If we increase the side length to 1001, then 2001 more squares can fit.
But if we increase the side length by only 1/4, can you still squeeze in an extra square?
Answer:
Yes
Approach: Let's see whether we can get the construction proposed by everybody's favorite Hungarian frequent traveler and alluded to in several comments to work. This is not a given because it is an asmptotic result and 1000.25 is a rather small number considering the construction works with the 11th root of that.
Overview:
Let us walk through the construction for 10,000.25. For this side length a straight forward non optimized implementation gives me 100,000,395 squares. It look as follows:
The bulk---84,437,721---squares are arranged in the standard pattern in the large square. Let's zoom in a bit for the next big chunk:
Zooming in at the top right corner we see that the two next largest structures are composed of tilted stripes each wide one square and long 812 squares which is just above the width left (811.25). The stripes are therefore slightly tilted and stacked. 9,943 in the horizontal structure at the top and 9,133 in the vertical structure at the right. Together, the three big structures account for 99.9% of the total. Still, the tricky bit is squeezing out the missing permille from the four leftover trapezoid areas. I'm emphasizing these numbers to drive home the point that in the end there is very little slack. Every square counts!
At larger maginification we see that large parts of these are also covered in the "naive" way, using on grid rectangles of various dimensions. Let us zoom in one more time to study the non rectangular components.
This is the conceptually trickiest bit. We see that unit width stripes are used again but they are not parallel but sligthly tilt as the walls close in. You can also see that my implementation is not optimized, for example, there is clearly space for a few more squares in the triangular cranny where the stripe pattern ends. Also, how to round asymptotic prescriptions to finite integers may make a slight difference.

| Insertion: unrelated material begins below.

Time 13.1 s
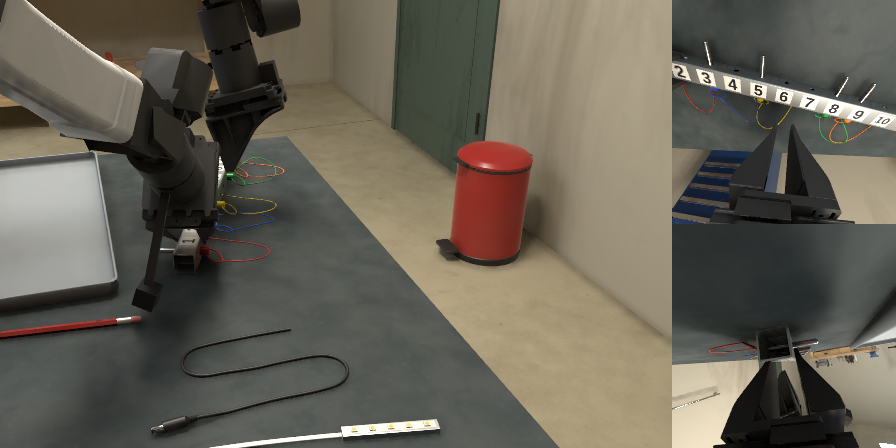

Now for the small (1000.25) problem:
Looking at roughly the same area we can guess that the tilted stripes strategy suffers from finite size. This can be understood as follows: The progressive tilting is not something we want, it is the least bad option. But only under certain constraints. For it to be better than,say just regular grid arrangement leaving gaps at the diagonal edge the tilt range must be small. This requires the height to change slowly, in other words the slope of the slanted side must be shallow. This slope is the tilt of the parallel tilted stripes which depends on the fractional part of the side length and on the absolute size. Because it depends on the ratio of the space missing which equals 1 - the fractional part over the width of the compound which becomes more and more favorable with growing side length.
However subtle the effect, in the end we are a few squares short of what we need at 999,467. But wait, the tilting stripes are clearly not optimal, be this because of my suboptimal implementation or because of principal finite size, no matter which, let's just get rid of them.
And fall back to the good old rectangle instead. Looks better, doesn't it? Numbers are also better at ... 999,999 squares, I'm not making this up. Is that it, then? Wait, there is one last tweak: The parallel stripes regions do not extend as far as they could. This makes sense if you are going for the tilting stripes later because they need a certain height to function properly, but as we ditched them, there is no benefit for us. So let's fix that.
That is what it looks like, the ends are no longer trapezoids but triangles.
What do the numbers say?
1,000,001 squares, exact. Tada!
I'm thinking the answer is
No. I base this answer on the image below which is the largest square that i can see is feasible (the grey areas are the other unit squares such that some rows and columns have been shifted into the empty space provided). But if the dash line is 1/4 then the square is only 1/8 square units.
If this is the best geometric formulation then in order for the square to be 1 unit, the dashed line would have to be sqrt(1/2) = approx. 0.7 in length.